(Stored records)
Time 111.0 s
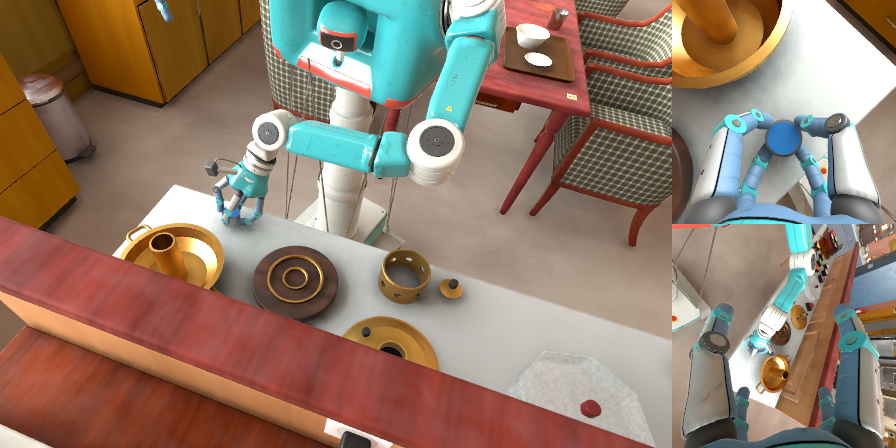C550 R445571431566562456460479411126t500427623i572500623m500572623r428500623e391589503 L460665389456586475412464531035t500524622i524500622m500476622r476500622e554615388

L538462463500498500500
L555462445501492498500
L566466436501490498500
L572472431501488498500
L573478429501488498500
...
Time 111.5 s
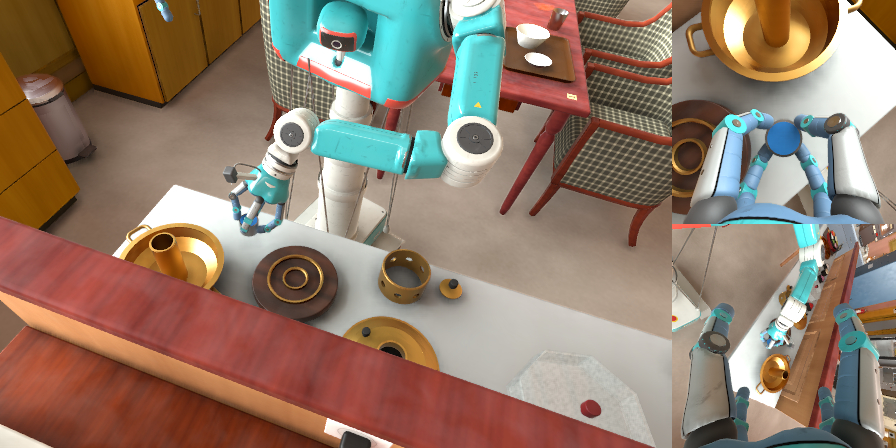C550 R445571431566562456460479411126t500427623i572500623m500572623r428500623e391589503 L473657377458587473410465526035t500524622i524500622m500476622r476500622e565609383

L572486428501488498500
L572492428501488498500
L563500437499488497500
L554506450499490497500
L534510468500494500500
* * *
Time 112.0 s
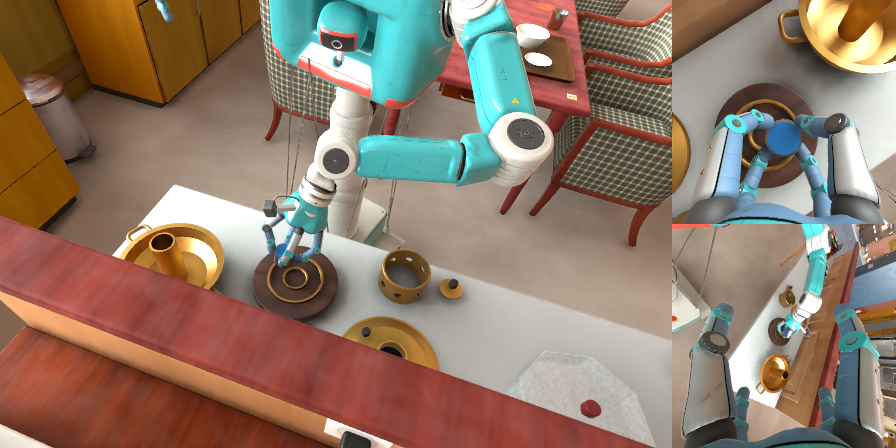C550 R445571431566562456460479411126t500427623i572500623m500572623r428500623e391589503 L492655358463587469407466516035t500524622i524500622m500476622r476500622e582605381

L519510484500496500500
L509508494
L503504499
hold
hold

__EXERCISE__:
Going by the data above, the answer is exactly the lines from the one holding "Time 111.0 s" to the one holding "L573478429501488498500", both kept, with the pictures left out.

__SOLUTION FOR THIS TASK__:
Time 111.0 s
C550 R445571431566562456460479411126t500427623i572500623m500572623r428500623e391589503 L460665389456586475412464531035t500524622i524500622m500476622r476500622e554615388

L538462463500498500500
L555462445501492498500
L566466436501490498500
L572472431501488498500
L573478429501488498500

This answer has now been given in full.